Another study found that judges in domestic violence protection order cases were influenced by the behaviour of the applicant. If the applicant had waited for a period of time after the alleged incident before making an application, or if they did not appear ‘visibly afraid’ during the court appearance, then the judge's statements suggested a bias against them, based on their perception that the person “must be less afraid”.
This obviously has huge and potentially deadly consequences. And that’s a judge, who is trained to be impartial. How many researchers have similar levels of training and experience to a judge?
I have seen a lot of UX insight come out of assumptions. For example I once worked with a UX researcher who insisted that she was an ‘intuitive’ who could tell what people were thinking. She would often insist that people hadn’t understood something because she “could tell they didn’t understand it, even when they didn’t mention it”.
Try taking that one to the bank.
At heart we are a scientific community and we need to ensure that research is based on fact, not assumption. That means insights need to come from observed behaviour that is repeated and understood, and/or from recorded comments that were made without bias (see below). Findings are:
Objective and unbiased (read this article)

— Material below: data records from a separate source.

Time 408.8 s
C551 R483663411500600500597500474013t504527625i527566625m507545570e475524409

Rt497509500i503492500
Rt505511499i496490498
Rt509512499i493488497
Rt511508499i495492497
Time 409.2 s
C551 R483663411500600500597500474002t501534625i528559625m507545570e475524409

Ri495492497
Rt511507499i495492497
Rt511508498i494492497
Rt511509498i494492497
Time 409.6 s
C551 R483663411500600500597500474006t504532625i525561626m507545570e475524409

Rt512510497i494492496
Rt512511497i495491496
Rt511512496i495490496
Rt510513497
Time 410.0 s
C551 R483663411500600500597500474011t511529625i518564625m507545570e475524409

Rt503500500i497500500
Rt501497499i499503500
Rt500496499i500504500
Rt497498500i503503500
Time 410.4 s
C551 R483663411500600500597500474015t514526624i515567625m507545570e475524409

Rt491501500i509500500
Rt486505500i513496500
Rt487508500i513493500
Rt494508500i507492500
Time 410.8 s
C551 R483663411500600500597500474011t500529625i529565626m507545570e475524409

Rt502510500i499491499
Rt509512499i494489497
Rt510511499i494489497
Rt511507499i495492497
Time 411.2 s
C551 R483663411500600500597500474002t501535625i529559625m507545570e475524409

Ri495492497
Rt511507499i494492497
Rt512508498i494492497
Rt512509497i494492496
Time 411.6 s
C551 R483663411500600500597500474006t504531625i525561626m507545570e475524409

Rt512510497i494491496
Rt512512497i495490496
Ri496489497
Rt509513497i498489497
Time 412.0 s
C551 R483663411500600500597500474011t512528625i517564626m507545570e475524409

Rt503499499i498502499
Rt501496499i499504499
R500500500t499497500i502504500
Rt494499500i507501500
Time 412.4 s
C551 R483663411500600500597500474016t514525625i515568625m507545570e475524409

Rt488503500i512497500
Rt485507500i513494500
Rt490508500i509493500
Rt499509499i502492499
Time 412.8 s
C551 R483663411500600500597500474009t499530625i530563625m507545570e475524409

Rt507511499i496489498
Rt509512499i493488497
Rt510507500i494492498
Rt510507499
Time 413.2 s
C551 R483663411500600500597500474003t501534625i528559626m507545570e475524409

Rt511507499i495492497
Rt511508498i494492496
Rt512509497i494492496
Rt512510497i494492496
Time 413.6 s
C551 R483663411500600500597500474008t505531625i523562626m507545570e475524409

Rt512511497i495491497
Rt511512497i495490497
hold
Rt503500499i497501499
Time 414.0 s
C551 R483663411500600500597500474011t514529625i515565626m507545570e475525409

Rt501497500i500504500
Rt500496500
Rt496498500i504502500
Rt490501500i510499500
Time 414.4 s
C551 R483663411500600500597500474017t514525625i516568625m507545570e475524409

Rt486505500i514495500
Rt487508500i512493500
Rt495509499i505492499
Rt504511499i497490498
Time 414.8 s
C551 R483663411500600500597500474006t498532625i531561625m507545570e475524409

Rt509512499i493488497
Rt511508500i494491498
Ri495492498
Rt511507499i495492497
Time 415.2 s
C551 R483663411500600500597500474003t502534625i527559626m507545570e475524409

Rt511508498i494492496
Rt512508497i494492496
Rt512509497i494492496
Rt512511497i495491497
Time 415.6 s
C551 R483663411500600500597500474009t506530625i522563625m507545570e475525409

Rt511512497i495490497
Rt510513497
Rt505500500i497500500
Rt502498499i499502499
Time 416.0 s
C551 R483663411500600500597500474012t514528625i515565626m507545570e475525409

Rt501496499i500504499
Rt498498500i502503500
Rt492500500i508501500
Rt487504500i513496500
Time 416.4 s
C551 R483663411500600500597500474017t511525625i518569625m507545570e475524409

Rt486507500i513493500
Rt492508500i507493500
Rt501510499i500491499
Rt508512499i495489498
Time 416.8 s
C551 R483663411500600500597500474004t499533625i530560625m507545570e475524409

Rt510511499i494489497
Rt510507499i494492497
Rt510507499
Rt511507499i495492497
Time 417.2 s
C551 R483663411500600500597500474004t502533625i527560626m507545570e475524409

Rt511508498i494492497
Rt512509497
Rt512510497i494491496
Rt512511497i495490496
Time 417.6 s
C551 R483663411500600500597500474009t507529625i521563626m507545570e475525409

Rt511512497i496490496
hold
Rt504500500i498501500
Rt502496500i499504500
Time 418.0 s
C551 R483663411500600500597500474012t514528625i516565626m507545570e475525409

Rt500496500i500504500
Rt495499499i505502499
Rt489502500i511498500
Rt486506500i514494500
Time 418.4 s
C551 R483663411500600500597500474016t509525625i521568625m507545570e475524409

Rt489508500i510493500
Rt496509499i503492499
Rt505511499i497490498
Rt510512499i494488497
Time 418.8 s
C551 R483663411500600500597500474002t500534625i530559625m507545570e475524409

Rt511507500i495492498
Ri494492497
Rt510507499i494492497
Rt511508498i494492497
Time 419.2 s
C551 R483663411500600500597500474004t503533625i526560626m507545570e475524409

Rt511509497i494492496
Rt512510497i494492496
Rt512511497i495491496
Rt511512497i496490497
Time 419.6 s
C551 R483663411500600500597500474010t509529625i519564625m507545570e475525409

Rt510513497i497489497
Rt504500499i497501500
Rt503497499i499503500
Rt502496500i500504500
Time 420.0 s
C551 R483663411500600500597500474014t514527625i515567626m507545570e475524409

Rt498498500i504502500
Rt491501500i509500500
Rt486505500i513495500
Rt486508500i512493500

Based on direct observation of behaviour or user comment
Clear and repeatable - running the test again repeats the finding
Actionable (findings you can’t act on are rarely worth reporting on)
2. Prior knowledge is a blessing and a curse
Knowing nothing makes you a terrible facilitator. Knowing too much can mean the same, however. And that goes double for participants.
Raita and Oulasvirta (PDF link, sorry) performed an interesting study into bias. 36 participants were put through a website test, having viewed a positive, negative or neutral review of the platform first.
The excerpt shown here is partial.